Porque un competidor puede comprar la misma herramienta mañana.
Lo que no puede comprar mañana es nuestra arquitectura organizacional, nuestro conocimiento acumulado, nuestro criterio y nuestra forma de trabajar.
La pregunta que debería quedar sobre la mesa
No pregunte primero cuál es la mejor IA para su equipo comercial.
Pregunte:
¿Qué debería hacer mejor nuestro equipo comercial y qué nos está impidiendo hacerlo hoy?
Tal vez descubra que necesita inteligencia artificial.
Tal vez encuentre que antes necesita ordenar información.
Quizás tenga que rediseñar un proceso.
Puede ser necesario capacitar al equipo.
Podría descubrir riesgos relacionados con datos.
O quizás encuentre una oportunidad extraordinaria de automatización que hasta ahora nadie había observado.
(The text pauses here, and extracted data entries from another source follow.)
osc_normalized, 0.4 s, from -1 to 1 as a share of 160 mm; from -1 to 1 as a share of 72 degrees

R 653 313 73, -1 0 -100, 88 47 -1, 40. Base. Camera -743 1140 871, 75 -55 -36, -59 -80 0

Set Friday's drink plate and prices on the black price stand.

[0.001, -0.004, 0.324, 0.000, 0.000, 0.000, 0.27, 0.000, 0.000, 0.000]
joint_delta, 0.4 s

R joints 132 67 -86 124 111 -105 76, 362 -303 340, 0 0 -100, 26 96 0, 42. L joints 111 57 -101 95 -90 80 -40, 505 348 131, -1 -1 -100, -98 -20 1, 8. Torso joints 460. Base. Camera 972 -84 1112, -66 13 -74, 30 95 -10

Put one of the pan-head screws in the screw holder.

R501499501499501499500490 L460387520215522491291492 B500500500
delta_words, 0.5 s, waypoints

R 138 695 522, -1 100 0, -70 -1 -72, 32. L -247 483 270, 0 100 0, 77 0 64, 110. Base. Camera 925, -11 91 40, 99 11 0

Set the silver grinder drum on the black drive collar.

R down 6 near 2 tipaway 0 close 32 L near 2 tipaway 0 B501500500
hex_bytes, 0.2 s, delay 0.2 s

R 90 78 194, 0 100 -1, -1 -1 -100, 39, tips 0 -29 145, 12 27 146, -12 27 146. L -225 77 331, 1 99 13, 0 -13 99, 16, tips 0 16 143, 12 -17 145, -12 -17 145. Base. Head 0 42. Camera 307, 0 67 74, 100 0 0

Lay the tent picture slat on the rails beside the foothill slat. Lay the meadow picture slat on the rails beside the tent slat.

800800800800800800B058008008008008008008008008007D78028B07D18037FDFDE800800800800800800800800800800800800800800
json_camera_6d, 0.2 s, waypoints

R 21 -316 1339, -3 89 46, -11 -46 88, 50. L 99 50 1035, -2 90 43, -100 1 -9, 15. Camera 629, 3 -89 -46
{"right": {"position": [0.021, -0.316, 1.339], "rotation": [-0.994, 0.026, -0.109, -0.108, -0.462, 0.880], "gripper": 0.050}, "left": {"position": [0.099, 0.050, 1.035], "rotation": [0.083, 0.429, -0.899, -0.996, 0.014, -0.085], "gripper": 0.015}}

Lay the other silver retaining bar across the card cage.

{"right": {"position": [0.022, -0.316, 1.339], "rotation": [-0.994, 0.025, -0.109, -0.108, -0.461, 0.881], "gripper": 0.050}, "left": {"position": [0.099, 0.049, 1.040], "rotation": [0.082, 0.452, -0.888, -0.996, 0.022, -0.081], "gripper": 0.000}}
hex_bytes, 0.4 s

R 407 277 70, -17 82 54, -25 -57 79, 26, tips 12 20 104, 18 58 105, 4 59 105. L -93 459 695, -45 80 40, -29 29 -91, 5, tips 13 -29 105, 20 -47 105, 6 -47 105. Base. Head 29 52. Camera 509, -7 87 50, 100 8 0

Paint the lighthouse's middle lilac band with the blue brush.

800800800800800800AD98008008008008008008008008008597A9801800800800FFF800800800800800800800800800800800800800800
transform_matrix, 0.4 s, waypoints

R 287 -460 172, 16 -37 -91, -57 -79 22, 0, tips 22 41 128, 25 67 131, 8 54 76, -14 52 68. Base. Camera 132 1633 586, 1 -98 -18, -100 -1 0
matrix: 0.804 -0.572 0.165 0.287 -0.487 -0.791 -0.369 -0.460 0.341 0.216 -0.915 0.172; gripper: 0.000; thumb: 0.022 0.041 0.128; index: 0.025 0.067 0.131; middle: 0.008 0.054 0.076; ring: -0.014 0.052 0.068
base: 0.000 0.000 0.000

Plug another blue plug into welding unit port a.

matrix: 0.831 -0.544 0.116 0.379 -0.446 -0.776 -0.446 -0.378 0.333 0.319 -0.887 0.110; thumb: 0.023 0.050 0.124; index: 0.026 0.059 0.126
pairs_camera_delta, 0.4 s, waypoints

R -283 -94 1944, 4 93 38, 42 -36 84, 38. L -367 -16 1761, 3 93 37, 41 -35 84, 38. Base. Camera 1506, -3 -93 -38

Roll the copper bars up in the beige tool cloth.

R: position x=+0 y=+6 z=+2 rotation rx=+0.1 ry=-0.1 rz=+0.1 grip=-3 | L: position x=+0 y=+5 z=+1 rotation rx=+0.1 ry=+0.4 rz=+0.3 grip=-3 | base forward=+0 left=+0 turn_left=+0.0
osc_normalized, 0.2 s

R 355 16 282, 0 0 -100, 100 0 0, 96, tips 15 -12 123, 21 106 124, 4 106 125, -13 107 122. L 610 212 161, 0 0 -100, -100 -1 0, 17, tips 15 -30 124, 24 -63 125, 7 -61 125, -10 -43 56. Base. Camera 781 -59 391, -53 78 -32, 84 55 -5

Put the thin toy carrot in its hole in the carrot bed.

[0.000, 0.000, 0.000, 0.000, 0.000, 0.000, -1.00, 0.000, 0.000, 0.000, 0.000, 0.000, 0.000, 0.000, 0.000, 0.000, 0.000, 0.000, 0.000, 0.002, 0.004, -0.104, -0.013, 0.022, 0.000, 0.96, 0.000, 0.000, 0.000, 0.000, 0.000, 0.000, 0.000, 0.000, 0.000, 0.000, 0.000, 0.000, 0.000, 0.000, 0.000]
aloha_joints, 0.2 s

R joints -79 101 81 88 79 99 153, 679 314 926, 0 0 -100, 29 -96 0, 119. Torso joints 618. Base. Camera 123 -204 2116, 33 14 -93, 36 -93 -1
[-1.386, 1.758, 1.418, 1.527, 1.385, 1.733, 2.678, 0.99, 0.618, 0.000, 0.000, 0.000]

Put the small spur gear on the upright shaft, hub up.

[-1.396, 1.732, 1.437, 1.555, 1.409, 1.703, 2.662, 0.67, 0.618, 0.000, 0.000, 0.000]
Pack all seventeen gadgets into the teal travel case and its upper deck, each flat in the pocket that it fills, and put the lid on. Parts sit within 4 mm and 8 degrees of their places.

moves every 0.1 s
Entonces sí tendrá sentido evaluar Claude, ChatGPT o cualquier otra tecnología disponible.
La secuencia importa.
Problema antes que producto.
Función antes que herramienta.
Criterio antes que automatización.
Resultado antes que moda.
Esa es la diferencia entre una empresa que simplemente utiliza inteligencia artificial y una organización que desarrolla verdadera capacidad empresarial alrededor de ella.
Durante décadas he visto tecnologías aparecer, dominar conversaciones y posteriormente ser reemplazadas por otras. La herramienta cambia. La necesidad de administrar bien la empresa permanece.
La inteligencia artificial será extraordinariamente importante.
Precisamente por eso no debemos tratarla como una moda tecnológica.
Debemos incorporarla como una capacidad empresarial gobernada, medible, humana y funcional.
Si considera que su empresa ya está utilizando inteligencia artificial, pero todavía no existe claridad sobre procesos, información, responsabilidades, riesgos y resultados, una conversación estratégica puede ayudar a identificar por dónde comenzar:
https://t.mtrbio.com/todo-en-unonet
Porque el futuro no pertenecerá necesariamente a la empresa que acumule más herramientas de IA.
Pertenecerá a la que consiga convertirlas en mejores decisiones, mejores procesos, mejor conocimiento y mejores resultados sin perder el control de su organización.